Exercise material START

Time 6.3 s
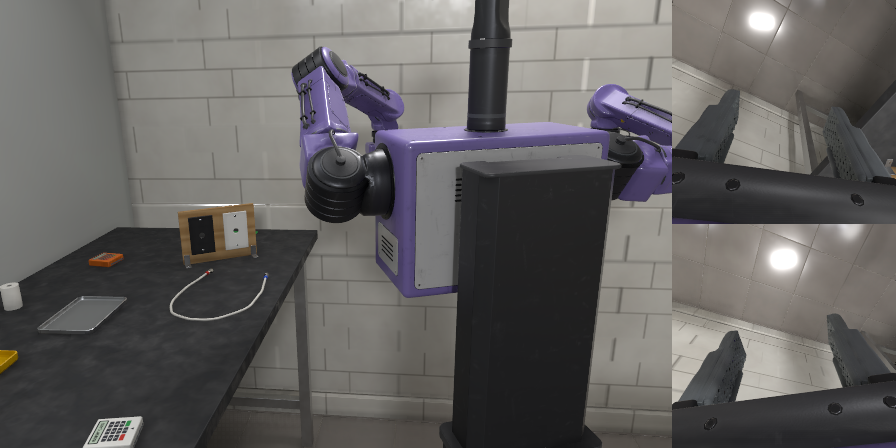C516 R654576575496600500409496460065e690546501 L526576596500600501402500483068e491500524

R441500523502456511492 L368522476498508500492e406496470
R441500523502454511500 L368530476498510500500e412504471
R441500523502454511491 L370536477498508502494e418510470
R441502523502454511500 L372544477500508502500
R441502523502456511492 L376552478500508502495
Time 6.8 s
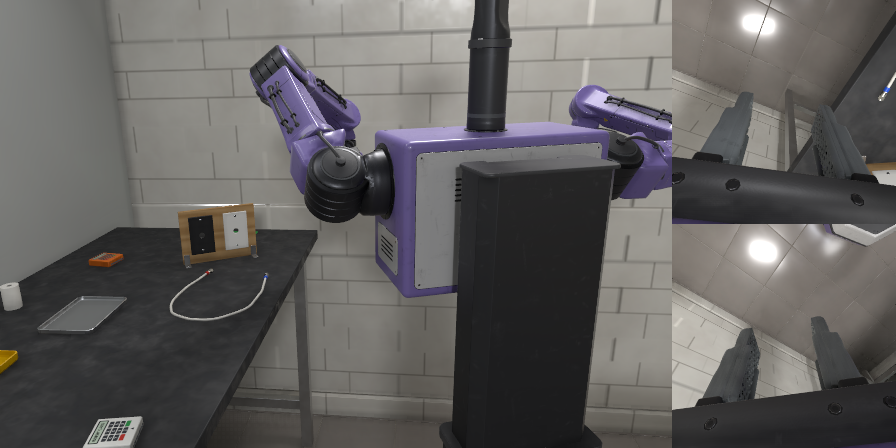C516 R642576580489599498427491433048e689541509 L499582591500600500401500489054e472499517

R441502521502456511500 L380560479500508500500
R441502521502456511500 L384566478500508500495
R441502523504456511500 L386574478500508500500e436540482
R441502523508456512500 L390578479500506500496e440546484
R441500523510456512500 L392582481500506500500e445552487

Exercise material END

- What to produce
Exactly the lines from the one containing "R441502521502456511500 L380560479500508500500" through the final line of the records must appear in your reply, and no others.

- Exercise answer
R441502521502456511500 L380560479500508500500
R441502521502456511500 L384566478500508500495
R441502523504456511500 L386574478500508500500e436540482
R441502523508456512500 L390578479500506500496e440546484
R441500523510456512500 L392582481500506500500e445552487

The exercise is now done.